Should Gradco move the production of any version of the Products to another
manufacturer and terminate Xerox's manufacture of such version of the
Products, Xerox shall no longer hold any liability to provide replacement
parts for such version of the Products. In such instance, at termination,
Xerox shall provide Gradco the opportunity for a one time purchase of
component parts, terms and conditions of such purchase to be negotiated at
that time.
10.2Price, minimum order quantity and emergency order handling charge for
replacement parts shall be in accordance with the price list issued by
Xerox and accepted by Gradco. The price of a full set of spare parts for
units shall not exceed the price of one unit of the Products, plus or minus
any cost specifically related to spare parts.
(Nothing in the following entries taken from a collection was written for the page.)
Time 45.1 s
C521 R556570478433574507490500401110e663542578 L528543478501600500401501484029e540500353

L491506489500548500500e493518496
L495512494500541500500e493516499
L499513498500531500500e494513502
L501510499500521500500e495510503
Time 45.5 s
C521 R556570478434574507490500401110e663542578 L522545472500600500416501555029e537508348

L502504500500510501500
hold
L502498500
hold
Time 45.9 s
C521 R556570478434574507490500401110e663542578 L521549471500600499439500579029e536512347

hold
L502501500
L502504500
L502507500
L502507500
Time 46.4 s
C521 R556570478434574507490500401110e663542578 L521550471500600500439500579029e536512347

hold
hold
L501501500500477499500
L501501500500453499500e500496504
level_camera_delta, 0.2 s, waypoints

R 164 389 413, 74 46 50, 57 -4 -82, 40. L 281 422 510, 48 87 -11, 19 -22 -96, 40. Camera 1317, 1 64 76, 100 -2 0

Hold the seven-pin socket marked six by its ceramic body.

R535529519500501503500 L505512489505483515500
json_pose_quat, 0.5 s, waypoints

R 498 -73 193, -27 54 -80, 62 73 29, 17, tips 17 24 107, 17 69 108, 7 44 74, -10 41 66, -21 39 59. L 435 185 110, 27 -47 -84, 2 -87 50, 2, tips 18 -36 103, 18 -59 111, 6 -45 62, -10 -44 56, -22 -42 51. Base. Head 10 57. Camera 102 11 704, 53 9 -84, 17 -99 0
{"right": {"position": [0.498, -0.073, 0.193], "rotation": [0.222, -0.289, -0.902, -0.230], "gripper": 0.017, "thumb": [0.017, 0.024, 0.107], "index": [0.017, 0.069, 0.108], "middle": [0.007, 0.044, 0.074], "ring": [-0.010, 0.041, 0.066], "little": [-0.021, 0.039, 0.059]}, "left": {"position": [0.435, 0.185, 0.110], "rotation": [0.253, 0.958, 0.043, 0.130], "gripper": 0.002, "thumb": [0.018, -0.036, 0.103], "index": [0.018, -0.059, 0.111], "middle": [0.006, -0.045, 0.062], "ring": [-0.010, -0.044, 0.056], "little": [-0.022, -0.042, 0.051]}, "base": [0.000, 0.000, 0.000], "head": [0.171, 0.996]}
Price is to be confirmed
based on each order for replacement parts for the discontinued Products.
10.3a) The expected replacement life and price of individual replacement parts,
as defined in Exhibit D, shall be agreed upon by the parties.
b) Xerox shall maintain a supply of replacement parts for a term of seven
(7) years after the date of final delivery of any individual Product,
subject to a shorter term upon agreement of the parties. This seven (7)
year term shall commence upon the failure of Gradco to order for delivery
an average monthly volume of one thousand (1,000) units of the Products for
any period of three consecutive months, subject to short term volume
fluctuations below the rate of one thousand (1,000) units accepted by
Xerox. This seven (7) year term will commence with respect to unique parts
for any individual version of the Products, when Gradco either i) gives to
Xerox six (6) months notice of discontinuation of that individual version
of the Products or ii) fails to order that individual version of the
Product for six (6) consecutive months, unless Gradco confirms by a
forecast reflecting future orders for that individual version of the
Products.
c) Discontinuation of any parts or destroying of tooling materials shall be
negotiated between the parties, on a case by case basis.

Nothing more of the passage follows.